Inflation. Un taux de 2% en 2007

Malgré un vent d’optimisme affiché, Bank Al-Maghrib reste prudente sur ses prévisions d’inflation au titre de cette année. Les projections élaborées font ressortit un taux de 2%, au lieu de 3,2% enregistré au titre de l’année dernière. Selon la Banque centrale, ce recul serait expliqué, notamment par le ralentissement de la demande intérieure, la détente des prix des biens importés, hors produits pétroliers, et surtout le maintien des prix du gasoil à la pompe à son niveau actuel. Pour établir ses prévisions, Bank Al-Maghrib s’est basée notamment sur la campagne agricole et l’indicateur des salaires au niveau national, sans oublier bien entendu les fluctuations du cours du pétrole sur le plan international.
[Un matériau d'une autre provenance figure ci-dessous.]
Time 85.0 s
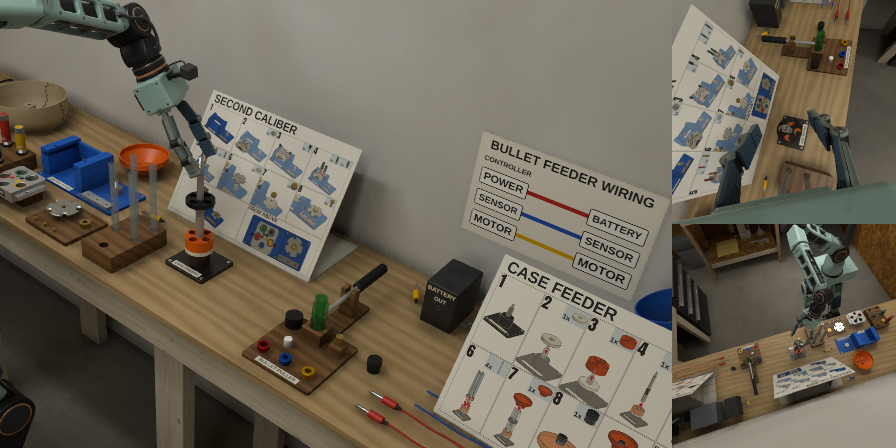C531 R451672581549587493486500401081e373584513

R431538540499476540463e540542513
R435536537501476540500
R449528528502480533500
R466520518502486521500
Pendant ce temps, le peuple….
Ali et l’autoroute

Compteur remis à zéro, ceinture de sécurité bouclée et chronomètre enclenché, Ali Brossi (Ali Prost pour les intimes) attaque l’autoroute flambant neuf Marrakech - Settat. Le tronçon de 145 kilomètres, ouvert mardi dernier, se laisse parcourir en moins d’une heure et demie. “Wallahila, ça fait plaisir ! Le Maroc se développe à 120 à l’heure”, pense l’apprenti-pilote. Mais Ali aimerait bien voir la roue du progrès tourner un peu plus vite. Des questions existentielles le taraudent : “N’est-il pas incompréhensible qu’un tronçon, prêt depuis 10 jours, ne soit mis en service qu’après le rituel de l’inauguration par le roi ? Et si le souverain était trop surbooké pour trouver le temps de le “bénir” de ses pneus royaux, faudrait-il attendre ad vitam aeternam ? À combien se monte le manque à gagner, en termes de recettes de péages, pour cette autoroute financée par un emprunt d’Etat de 3,2 milliards de dirhams ? Combien d’accidents pourraient, entre temps, être évités sur une route nationale meurtrière ?”. Rapidement, Ali Brossi prend conscience qu’il tourne en rond. “Awddi ! Inauguration ou pas, pourvu que de grands projets comme celui-ci continuent d’aboutir”, conclut-il. Il fixe tout de même un nouveau seuil pour le développement du pays : une ligne ferroviaire reliant Marrakech à Agadir. Une liaison en projet alors que Ali n’était qu’une lueur de désir dans l’œil de son père. Si ce projet voit le jour, Ali promet d’être le premier à faire des courbettes devant le train royal qui inaugurera, à tous les coups, cette voie ferrée.



OFF.

L’étude de faisabilité du projet gazier est finalement bouclée. Le consortium chargé de ce projet (ONE, Samir et Akwa) devrait, sous peu, soumettre les résultats de l’étude au ministère de l’Energie et des Mines. L’autorité de tutelle devra trancher sur le choix du site qui abritera ce terminal gazier. Néanmoins, des trois ports sélectionnés (Jorf Lasfar, Mohammedia et Tanger), c’est celui de Jorf Lasfar qui semble être le favori.


La part de l’investissement étranger dans la capitalisation boursière revient en 2006 à son niveau enregistré en 2004 et s’élève à 29,7% contre 35,6% en 2005. L’analyse par nationalité révèle, par ailleurs, une dominance des personnes morales françaises qui détiennent 22% de la capitalisation boursière et 77% du montant global de l’investissement étranger.